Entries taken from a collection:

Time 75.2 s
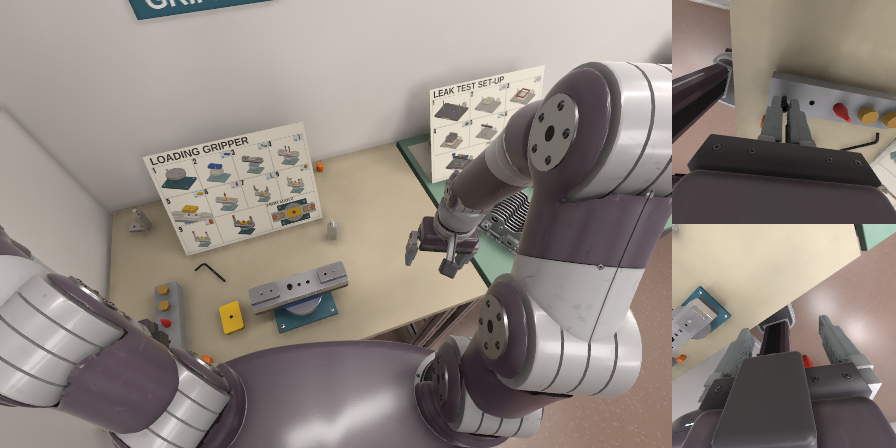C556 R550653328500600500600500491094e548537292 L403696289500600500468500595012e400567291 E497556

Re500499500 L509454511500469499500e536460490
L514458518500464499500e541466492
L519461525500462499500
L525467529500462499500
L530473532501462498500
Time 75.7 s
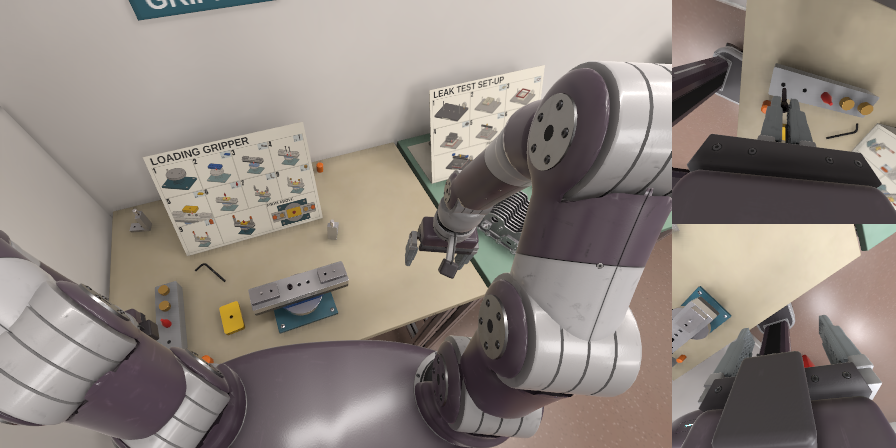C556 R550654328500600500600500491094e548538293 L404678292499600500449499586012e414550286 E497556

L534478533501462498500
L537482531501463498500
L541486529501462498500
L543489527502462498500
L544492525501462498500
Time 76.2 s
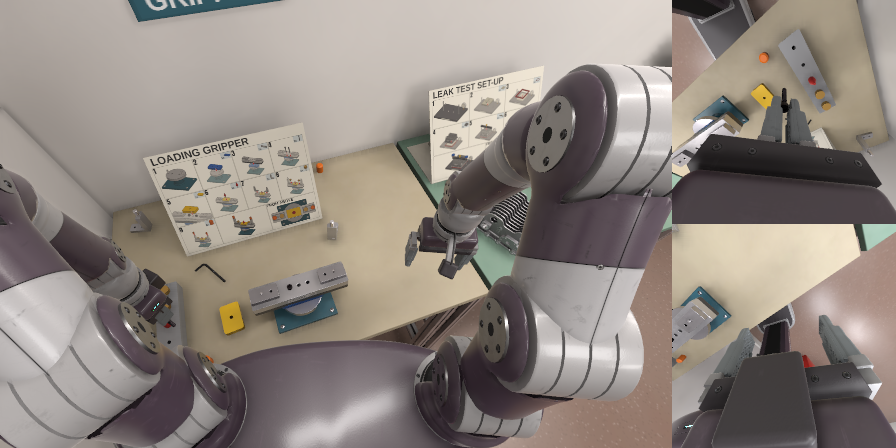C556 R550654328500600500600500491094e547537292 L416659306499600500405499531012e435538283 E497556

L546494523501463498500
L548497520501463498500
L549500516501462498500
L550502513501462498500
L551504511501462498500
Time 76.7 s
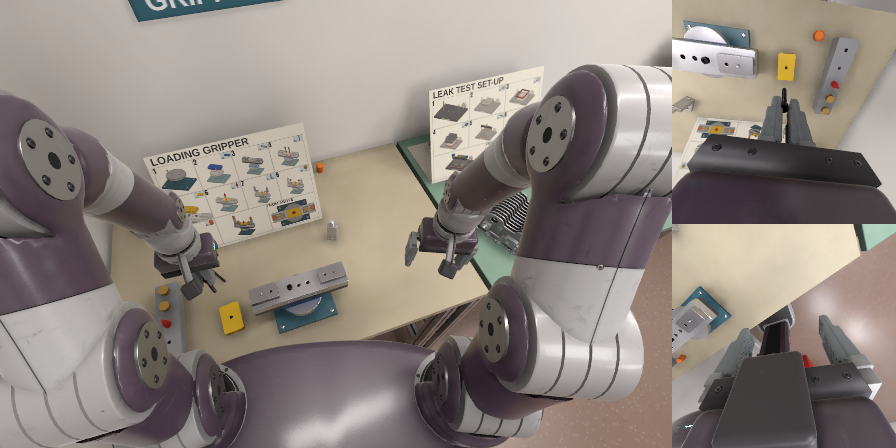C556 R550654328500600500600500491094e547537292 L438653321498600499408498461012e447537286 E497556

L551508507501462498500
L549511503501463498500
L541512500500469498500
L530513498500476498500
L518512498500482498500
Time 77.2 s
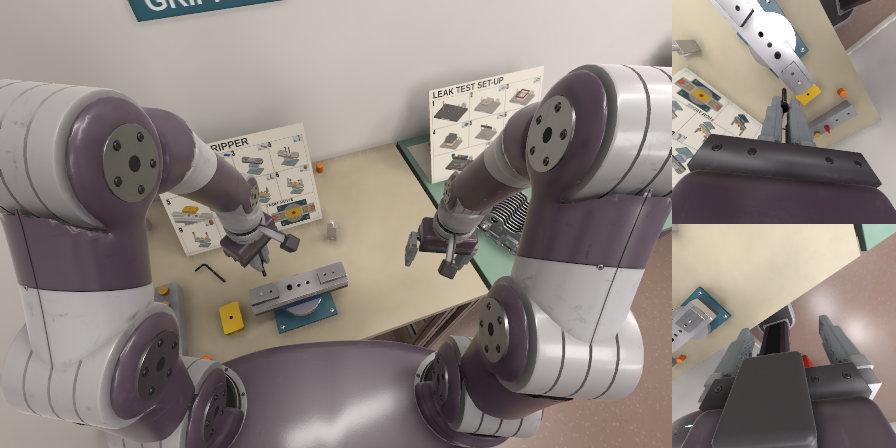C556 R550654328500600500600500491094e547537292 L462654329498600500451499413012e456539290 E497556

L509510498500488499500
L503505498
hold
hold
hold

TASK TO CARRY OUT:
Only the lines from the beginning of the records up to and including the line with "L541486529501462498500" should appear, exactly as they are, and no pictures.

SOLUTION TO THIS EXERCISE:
Time 75.2 s
C556 R550653328500600500600500491094e548537292 L403696289500600500468500595012e400567291 E497556

Re500499500 L509454511500469499500e536460490
L514458518500464499500e541466492
L519461525500462499500
L525467529500462499500
L530473532501462498500
Time 75.7 s
C556 R550654328500600500600500491094e548538293 L404678292499600500449499586012e414550286 E497556

L534478533501462498500
L537482531501463498500
L541486529501462498500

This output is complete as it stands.